For the sake of simplicity, we will call the measure of \(\displaystyle \overline{BM}\) 1; the ratio is the same regarless of the actual measure, and the measure of \(\displaystyle \overline{AN}\) willl give us the desired ratio. 

Since \(\displaystyle m \angle A = 30^{\circ }\), and \(\displaystyle \overline{BM}\), by definition, is perpendicular to \(\displaystyle \overline{AC}\)\(\displaystyle \bigtriangleup AMB\) is a 30-60-90 triangle. By the 30-60-90 Theorem, hypotenuse \(\displaystyle \overline{AB}\) of \(\displaystyle \bigtriangleup AMB\) has length twice that of short leg \(\displaystyle \overline{BM}\), so \(\displaystyle AB = 2\).

Since an exterior angle of a triangle has as its measure the sum of those of its remote interior angles, 

\(\displaystyle m \angle ABN = m \angle BAC + m \angle C = 30^{\circ }+ 30 ^{\circ } = 60^{\circ }\).

By defintiion of an altitude, \(\displaystyle \overline{AN}\) is perpendicular to \(\displaystyle \overrightarrow{CB}\), making \(\displaystyle \bigtriangleup ANB\) a 30-60-90 triangle. By the 30-60-90 Theorem, shorter leg \(\displaystyle \overline{BN}\) of \(\displaystyle \bigtriangleup ANB\) has half the length of hypotenuse \(\displaystyle \overline{AB}\), so \(\displaystyle BN = 1\); also, longer leg \(\displaystyle \overline{AN}\) has length \(\displaystyle \sqrt{3}\) times this, or \(\displaystyle \sqrt{3}\).

The correct choice is therefore that the ratio of the lengths is \(\displaystyle \sqrt{3}:1\).

 

Example Question #10 : Calculating The Height Of An Acute / Obtuse Triangle

Given: \(\displaystyle \bigtriangleup ABC\) with \(\displaystyle m \angle A = m \angle C = 30 ^{\circ}\) and \(\displaystyle AB = 48\).

Construct the altitude of \(\displaystyle \bigtriangleup ABC\) from \(\displaystyle A\) to a point \(\displaystyle N\) on \(\displaystyle \overleftrightarrow{BC}\).

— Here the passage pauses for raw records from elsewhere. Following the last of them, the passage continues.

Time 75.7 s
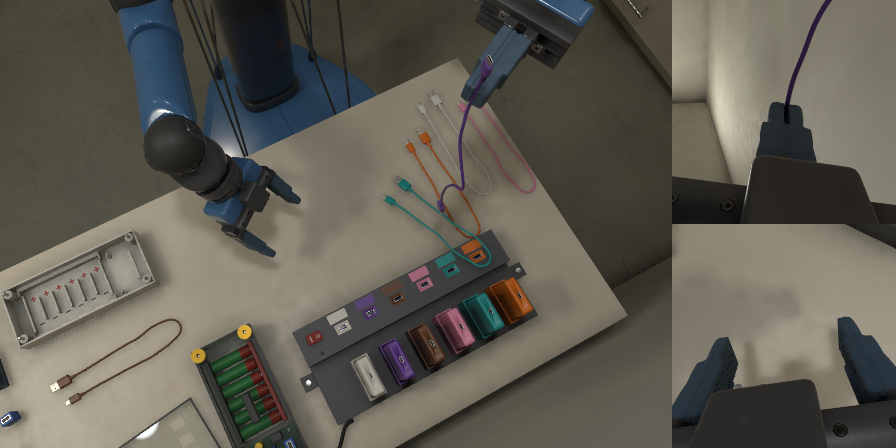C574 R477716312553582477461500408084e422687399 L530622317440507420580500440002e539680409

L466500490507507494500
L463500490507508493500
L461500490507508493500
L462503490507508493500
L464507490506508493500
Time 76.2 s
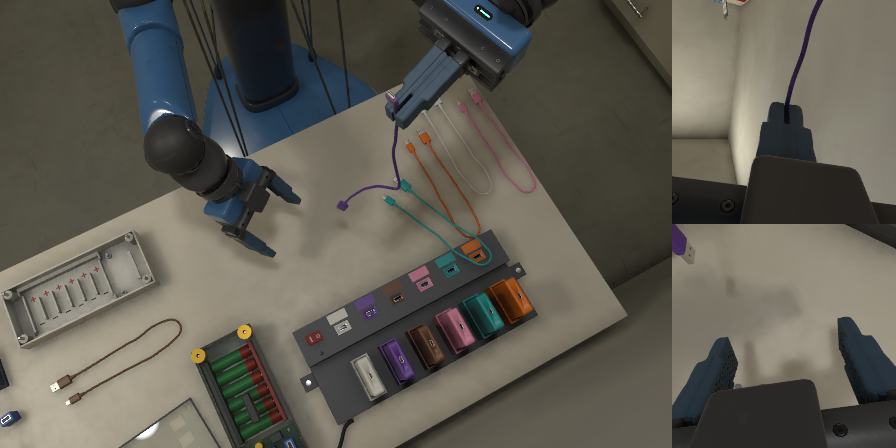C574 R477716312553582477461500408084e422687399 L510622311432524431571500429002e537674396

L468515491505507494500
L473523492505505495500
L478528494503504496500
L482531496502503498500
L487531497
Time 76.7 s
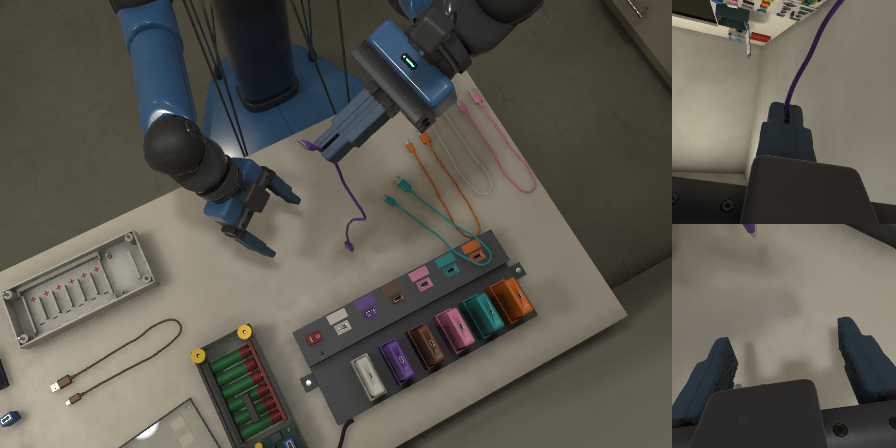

What is the length of \(\displaystyle \overline{AN}\)?

Possible Answers:

\(\displaystyle 24 \sqrt{3}\)

\(\displaystyle 48 \sqrt{3}\)

\(\displaystyle 48\)

\(\displaystyle 24 \sqrt{2}\)

\(\displaystyle 48 \sqrt{2}\)

Correct answer:

\(\displaystyle 24 \sqrt{3}\)

Explanation:

\(\displaystyle \bigtriangleup ABC\) is shown below, along with altitude \(\displaystyle \overline{AN}\); note that \(\displaystyle \overline{CB}\) has been extended to a ray \(\displaystyle \overrightarrow{CB}\) to facilitate the location of the point \(\displaystyle N\)

Isosceles_2

Since an exterior angle of a triangle has as its measure the sum of those of its remote interior angles, 

\(\displaystyle m \angle ABN = m \angle BAC + m \angle C = 30^{\circ }+ 30 ^{\circ } = 60^{\circ }\)

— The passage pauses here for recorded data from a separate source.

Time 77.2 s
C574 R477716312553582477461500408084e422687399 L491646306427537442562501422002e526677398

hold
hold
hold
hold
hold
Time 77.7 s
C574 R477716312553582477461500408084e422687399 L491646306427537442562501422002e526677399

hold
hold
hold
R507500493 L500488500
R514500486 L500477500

By definition of an altitude, \(\displaystyle \overline{AN}\) is perpendicular to \(\displaystyle \overrightarrow{CB}\), making \(\displaystyle \angle ANB\) a right triangle and \(\displaystyle \bigtriangleup ANB\) a 30-60-90 triangle. By the 30-60-90 Triangle Theorem, shorter leg \(\displaystyle \overline{BN}\) of \(\displaystyle \bigtriangleup ANB\) has half the length of hypotenuse \(\displaystyle \overline{AB}\)—that is, half of 48, or 24; longer leg \(\displaystyle \overline{AN}\) has length \(\displaystyle \sqrt{3}\) times this, or \(\displaystyle 24 \sqrt{3}\), which is the correct choice.

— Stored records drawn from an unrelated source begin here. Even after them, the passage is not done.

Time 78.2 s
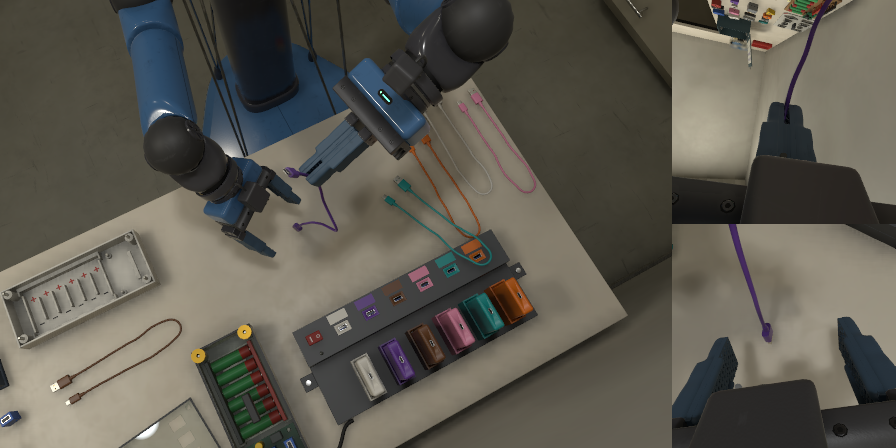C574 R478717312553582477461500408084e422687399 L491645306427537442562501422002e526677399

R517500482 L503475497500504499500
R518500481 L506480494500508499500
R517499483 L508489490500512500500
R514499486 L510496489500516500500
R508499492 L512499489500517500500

Example Question #11 : Calculating The Height Of An Acute / Obtuse Triangle

Given: \(\displaystyle \bigtriangleup ABC\) with \(\displaystyle m \angle A = m \angle C = 30 ^{\circ}\) and \(\displaystyle AB = 30\).

Construct the altitude of \(\displaystyle \bigtriangleup ABC\) from \(\displaystyle B\) to a point \(\displaystyle M\) on \(\displaystyle \overline{AC}\). What is the length of \(\displaystyle \overline{BM}\)?

Possible Answers:

\(\displaystyle 15 \sqrt{3}\)

\(\displaystyle 10\)

\(\displaystyle 10 \sqrt{3}\)

\(\displaystyle 15\)

\(\displaystyle 10 \sqrt{2}\)

Correct answer:

\(\displaystyle 15\)

Explanation:

\(\displaystyle \bigtriangleup ABC\) is shown below, along with altitude \(\displaystyle \overline{BM}\).

Isosceles

Since \(\displaystyle m \angle A = 30\), and \(\displaystyle \overline{BM}\), by definition, is perpendicular to \(\displaystyle \overline{AC}\)\(\displaystyle \bigtriangleup AMB\) is a 30-60-90 triangle. By the 30-60-90 Triangle Theorem, \(\displaystyle \overline{BM}\), as the shorter leg of \(\displaystyle \bigtriangleup AMB\), has half the length of hypotenuse \(\displaystyle \overline{AB}\); this is half of 30, or 15.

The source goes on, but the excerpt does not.